With the US out of the TPP, the remaining countries picked up the ball and ran with it — under the leadership of Canada who agreed to remove the intellectual property section. An agreement was reached earlier this year without the awful copyright and patent provisions, but with corporate sovereignty still in there. It’s ironic that Canada took over the leadership role, since it was actually a late entrant into the TPP after the US bent over backwards to keep Canada out of the agreement, partly in the belief that it would push back on things like the draconian intellectual property section.

So… given all of that it seems doubly ironic that Trump now apparently says he wants back in. His tweet on the subject is, as per usual, somewhat nonsensical.

Would only join TPP if the deal were substantially better than the deal offered to Pres. Obama. We already have BILATERAL deals with six of the eleven nations in TPP, and are working to make a deal with the biggest of those nations, Japan, who has hit us hard on trade for years!

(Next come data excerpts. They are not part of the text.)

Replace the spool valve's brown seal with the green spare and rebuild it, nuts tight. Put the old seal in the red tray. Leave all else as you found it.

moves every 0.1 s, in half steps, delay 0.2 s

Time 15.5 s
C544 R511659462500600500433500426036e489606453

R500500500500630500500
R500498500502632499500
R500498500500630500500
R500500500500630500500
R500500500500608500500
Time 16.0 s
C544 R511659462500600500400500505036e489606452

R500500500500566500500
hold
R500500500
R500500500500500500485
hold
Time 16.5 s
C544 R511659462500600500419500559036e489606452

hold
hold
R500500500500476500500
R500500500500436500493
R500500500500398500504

— Donald J. Trump (@realDonaldTrump) April 13, 2018

Claiming he’d only rejoin the TPP if the deal is better than what Obama negotiated is a reasonable enough claim to make, but if that was the case… why did Trump completely drop out of the negotiations and let the other countries conclude all of the negotiations without any US influence at all? Reopening such negotiations at this point seems like a total non-starter, and even if it happened, the US would be at a distinct disadvantage, given that everyone else has already agreed to nearly everything.

And, of course, there’s little to suggest that the attempt to rejoin now is to get rid of things like corporate sovereignty, or to do the actual good stuff around lowering trade barriers (this is coming just weeks after Trump announced plans to put in place tariffs on certain Chinese products) and soon after the dubious claim that winning trade wars is “easy.”

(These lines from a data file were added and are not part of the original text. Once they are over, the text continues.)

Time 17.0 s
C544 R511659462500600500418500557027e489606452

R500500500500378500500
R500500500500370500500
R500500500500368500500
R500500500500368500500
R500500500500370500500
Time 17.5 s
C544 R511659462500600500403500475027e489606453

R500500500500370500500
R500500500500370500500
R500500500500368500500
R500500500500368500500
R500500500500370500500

As far as I can tell, this appears to be Trump trying to make a group of people he was talking to happy, and not really understanding the details:

As he often does, the president started to change gears after hearing complaints from important constituents ? in this case, Republican lawmakers who said farmers and other businesses in their states would suffer from his trade approach since they send many of their products abroad.

That, of course, seems like an odd way to lead. Or to negotiate.

Chances are nothing significant comes of this — certainly not a wholescale renegotiation of the TPP. Instead, we’ve just got yet another political mess.